There has since been change for the better, many activists say. For one, women are equally represented in leadership positions at the major secular organizations. In 2012, lobbyist Edwina Rogers was appointed executive director of Secular Coalition for America, a Washington-based umbrella group that represents all the major atheist and humanist organizations. There are also women at or near the helms of the Freedom From Religion Foundation and the Richard Dawkins Foundation for Reason and Science, among others.

The Secular Coalition for America's new leader Edwina Rogers. Photo courtesy Secular Coalition of America

In 2012, Edwina Rogers was appointed executive director of the Secular Coalition for America, a Washington, D.C.-based lobbying group that represents all the major atheist and humanist organizations. Photo courtesy of Secular Coalition for America

They also say the inclusion of formal anti-harassment policies at major conferences is a positive step. Some (mostly male) secularists worried that such policies they might interfere with free expression — which is something of a sacred cow for nonbelievers — but they’re now fairly routine.


And more women speakers are included at major conferences and meetings. Women made up about half of the featured speakers at the recent American Atheists convention in Salt Lake City, and they make up a large portion of the speakers roster at next month’s American Humanist Association’s national conference.

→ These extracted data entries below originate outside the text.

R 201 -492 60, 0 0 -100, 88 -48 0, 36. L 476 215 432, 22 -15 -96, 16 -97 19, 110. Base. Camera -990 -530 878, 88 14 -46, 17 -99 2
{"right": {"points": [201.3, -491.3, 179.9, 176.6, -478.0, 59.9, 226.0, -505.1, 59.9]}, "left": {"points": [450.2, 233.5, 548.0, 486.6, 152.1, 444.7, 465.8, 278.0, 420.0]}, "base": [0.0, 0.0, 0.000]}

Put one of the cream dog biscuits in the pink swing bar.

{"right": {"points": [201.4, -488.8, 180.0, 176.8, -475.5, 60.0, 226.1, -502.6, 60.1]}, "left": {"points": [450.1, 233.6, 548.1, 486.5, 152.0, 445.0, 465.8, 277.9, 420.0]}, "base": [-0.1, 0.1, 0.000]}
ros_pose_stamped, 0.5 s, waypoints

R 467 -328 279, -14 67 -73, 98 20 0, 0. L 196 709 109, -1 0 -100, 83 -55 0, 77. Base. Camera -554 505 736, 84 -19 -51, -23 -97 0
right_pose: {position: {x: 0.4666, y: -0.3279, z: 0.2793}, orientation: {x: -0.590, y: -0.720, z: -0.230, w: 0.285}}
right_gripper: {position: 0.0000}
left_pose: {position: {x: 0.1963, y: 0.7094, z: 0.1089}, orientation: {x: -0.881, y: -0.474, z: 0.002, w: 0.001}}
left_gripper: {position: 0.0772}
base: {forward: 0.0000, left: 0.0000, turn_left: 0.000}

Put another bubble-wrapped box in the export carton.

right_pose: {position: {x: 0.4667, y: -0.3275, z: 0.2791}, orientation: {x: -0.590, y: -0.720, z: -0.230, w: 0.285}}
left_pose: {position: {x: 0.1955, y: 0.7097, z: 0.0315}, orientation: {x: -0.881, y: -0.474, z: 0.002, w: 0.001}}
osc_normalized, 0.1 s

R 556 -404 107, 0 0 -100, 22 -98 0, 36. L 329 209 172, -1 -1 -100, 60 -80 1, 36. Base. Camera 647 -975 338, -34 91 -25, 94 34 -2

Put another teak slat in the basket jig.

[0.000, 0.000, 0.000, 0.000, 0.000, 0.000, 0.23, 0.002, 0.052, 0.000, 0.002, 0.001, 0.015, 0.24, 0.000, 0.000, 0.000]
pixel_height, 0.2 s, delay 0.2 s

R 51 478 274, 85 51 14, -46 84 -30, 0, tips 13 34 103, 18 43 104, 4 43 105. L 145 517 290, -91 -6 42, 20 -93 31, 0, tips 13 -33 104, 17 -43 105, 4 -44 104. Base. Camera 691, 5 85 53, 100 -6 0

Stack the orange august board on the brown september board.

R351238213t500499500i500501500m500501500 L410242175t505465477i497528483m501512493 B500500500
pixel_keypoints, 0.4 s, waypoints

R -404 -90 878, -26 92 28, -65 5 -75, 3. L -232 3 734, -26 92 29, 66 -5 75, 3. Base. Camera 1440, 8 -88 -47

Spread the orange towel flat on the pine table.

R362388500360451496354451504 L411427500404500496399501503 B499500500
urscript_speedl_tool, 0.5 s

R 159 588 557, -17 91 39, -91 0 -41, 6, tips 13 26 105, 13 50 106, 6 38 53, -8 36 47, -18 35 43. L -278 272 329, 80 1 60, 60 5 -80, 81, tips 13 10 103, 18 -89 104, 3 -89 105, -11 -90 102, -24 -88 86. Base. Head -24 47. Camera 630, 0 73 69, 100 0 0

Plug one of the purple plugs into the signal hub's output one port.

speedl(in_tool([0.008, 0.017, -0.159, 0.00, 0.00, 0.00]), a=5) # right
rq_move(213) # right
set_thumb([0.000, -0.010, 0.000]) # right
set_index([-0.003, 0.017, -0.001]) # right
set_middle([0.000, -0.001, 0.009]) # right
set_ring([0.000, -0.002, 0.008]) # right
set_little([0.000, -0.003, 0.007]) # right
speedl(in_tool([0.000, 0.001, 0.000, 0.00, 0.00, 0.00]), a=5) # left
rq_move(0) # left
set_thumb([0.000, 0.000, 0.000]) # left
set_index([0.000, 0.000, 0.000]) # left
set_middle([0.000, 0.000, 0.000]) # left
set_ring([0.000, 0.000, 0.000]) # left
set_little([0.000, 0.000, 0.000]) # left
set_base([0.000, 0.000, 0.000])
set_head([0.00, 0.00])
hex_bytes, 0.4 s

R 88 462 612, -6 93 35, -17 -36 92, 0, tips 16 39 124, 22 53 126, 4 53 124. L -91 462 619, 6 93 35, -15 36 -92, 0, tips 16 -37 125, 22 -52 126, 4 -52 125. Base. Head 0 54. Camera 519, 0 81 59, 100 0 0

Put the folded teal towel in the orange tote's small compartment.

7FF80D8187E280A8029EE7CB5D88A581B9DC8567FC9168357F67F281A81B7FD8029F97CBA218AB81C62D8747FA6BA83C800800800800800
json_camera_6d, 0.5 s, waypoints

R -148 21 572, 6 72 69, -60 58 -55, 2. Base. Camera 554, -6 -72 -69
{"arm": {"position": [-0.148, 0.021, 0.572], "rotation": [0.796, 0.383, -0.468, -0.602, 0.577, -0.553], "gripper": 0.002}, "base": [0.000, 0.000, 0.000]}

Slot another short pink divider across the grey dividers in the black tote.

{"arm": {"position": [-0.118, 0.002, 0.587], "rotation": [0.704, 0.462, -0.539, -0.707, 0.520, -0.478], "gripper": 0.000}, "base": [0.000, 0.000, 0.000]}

The real hostility to women in secularism seems to have moved online, as Hensley’s experience attests. Adam Lee, who blogs at Daylight Atheism, recently wrote about atheism’s “MRA problem,” referring to “men’s rights activists,” who congregate online. A recent survey showed that the vast majority of Reddit’s MRA community, which counts more than 90,000 subscribers, identify as atheist or “religiously indifferent.”

“There is an unreformed contingent of anti-feminists, that even though the broader secular movement is not in step with them, are not willing to be silent and they can make women’s lives miserable with their harassment if they choose,” Lee said.

So what can the secular community do to fight sexism in its own ranks? Hensley said more should be done to increase women’s attendance at conferences, where attendees are still predominantly male, while Goddard feels the movement’s agenda must be expanded.

“We tend to think that other people’s issues are fringe,” she said. “But if we include more women in leadership positions, include women’s voices at conferences and listen to women, then I think some of what we are now calling women’s issues will be seen as something the secular movement should be interested in, aware of and doing something about.”